Google's secret lab admits to exploring space elevator designs

Credit: Dusty Crosley

Space elevators are the pie-in-the-sky solution to all of humanity's space access problems. Instead of playing Aerosmith as we haphazardly blast our way to the surface of one asteroid or another, we could listen to the sweet sounds of elevator muzak as we reach orbit in perfect safety. It's an idea that many have decried as out-and-out sci-fi nonsense, but don't tell the engineers at Google X that.

Rich DeVaul, head of Google X's Rapid Evaluation team, recently went on record that Google had indeed looked into the creation of a space elevator. In fact, DeVaul and his team seem to have whipped up a space elevator design that would, in his words, "take you from ground to orbit with a net of basically zero energy." That's a pretty amazing result.

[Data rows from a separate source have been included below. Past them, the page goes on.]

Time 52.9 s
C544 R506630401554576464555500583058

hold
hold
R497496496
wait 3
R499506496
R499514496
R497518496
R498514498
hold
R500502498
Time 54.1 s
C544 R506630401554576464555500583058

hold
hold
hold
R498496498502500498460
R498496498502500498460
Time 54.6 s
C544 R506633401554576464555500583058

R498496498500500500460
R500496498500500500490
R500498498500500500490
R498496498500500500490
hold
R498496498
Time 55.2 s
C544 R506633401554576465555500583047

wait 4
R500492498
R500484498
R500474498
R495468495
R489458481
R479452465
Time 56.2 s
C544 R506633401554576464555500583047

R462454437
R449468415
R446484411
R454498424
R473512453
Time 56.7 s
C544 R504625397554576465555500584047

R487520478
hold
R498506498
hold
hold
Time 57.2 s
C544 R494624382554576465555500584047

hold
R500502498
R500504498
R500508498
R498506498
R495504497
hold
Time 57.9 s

The news isn't entirely good, however. As quick as it was designed, Google X's space elevator was put on ice. The reason: material science hasn't caught up with the project's needs quite yet. As we've heard before, the elevator's cable would need to be an order of magnitude stronger than anything modern steel can accomplish. As others have realized, Google X came up with the idea that carbon nanotubes would foot the bill quite nicely.

Unfortunately, since the longest carbon nanotube yet to be constructed is only about a meter long, space is pretty much out for the time being. That being said, once carbon nanotube technology matures (and it'll probably be a while), Google just might defrost its grandiose space elevator plans and give us all that cheap access to orbit that we've been dreaming of.